Fourth, there is a great
deal of complacency here in the farming community, as in comments
Charlie Pedersen, president of Federated Farmers, made recently to the
organisation’s conference. He said the global environment would benefit
if “inefficient food producers” overseas scaled back production and
more food was bought from New Zealand. “It may be that increasing
greenhouse gas emissions in New Zealand to produce more food is,
overall, a better way to curb climate change.”

Fifth, growing
UK consumer scepticism about claims to carbon neutrality. People are
starting to ask more penetrating questions about how a product’s carbon
footprint is measured; how big a commitment the manufacturer has to
reducing it, rather than simply offsetting it; and about the
credibility of the programmes themselves. All sorts of scams are coming
to light.

The Carbon Trust, a UK government agency, is working
with the DEFRA (the UK environment and food ministry), the British
Standards Institute and some major retailers to devise reliable carbon
labelling.

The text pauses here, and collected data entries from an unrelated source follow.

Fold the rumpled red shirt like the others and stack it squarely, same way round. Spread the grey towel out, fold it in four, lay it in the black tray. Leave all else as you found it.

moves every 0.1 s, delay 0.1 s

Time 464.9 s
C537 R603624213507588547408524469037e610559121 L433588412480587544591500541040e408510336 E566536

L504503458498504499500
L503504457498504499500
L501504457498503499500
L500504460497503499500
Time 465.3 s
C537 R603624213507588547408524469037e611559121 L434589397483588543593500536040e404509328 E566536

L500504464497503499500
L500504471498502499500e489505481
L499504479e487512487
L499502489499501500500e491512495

And our government is seeking a role in the work to ensure
that the standards are fair and practical for our producers.

Once
these procedures are in place, New Zealand producers will have to work
hard to ensure they comply and to make binding commitments to serious
reductions in their carbon footprints if they are to win over UK
consumers.

Moreover, we will need to ensure offset programmes here are credible and appealing overseas.

For
example, government has set a goal of making Treasury and five other
departments carbon neutral by 2012. It and some major corporates are
looking jointly at a number of very Kiwi ideas for offset programmes.
One is to increase the funding for possum eradication on the grounds
that fewer pests mean healthier bush and thus more carbon absorbed. But
it would be difficult to measure the effectiveness of the programme.
Moreover, it would be unappealing for overseas consumers. A tourist
flying on Air New Zealand, for example, might feel killing possums here
will do less good for humankind than, say, buying offsets that help
fund a hydro-electric power plant in China.

Sixth, New Zealand
lacks a compelling message for UK consumers. We are failing to
articulate a strong environmental case and lack the emotional
connection that consumers feel, for example, with poor farmers in
developing countries. That was the blunt message from UK retailers and
communication specialists in recent interviews with this writer.

Clearly,
New Zealand has a long way to go before we can meet the high demands of
Whole Foods Market and other retailers in the UK.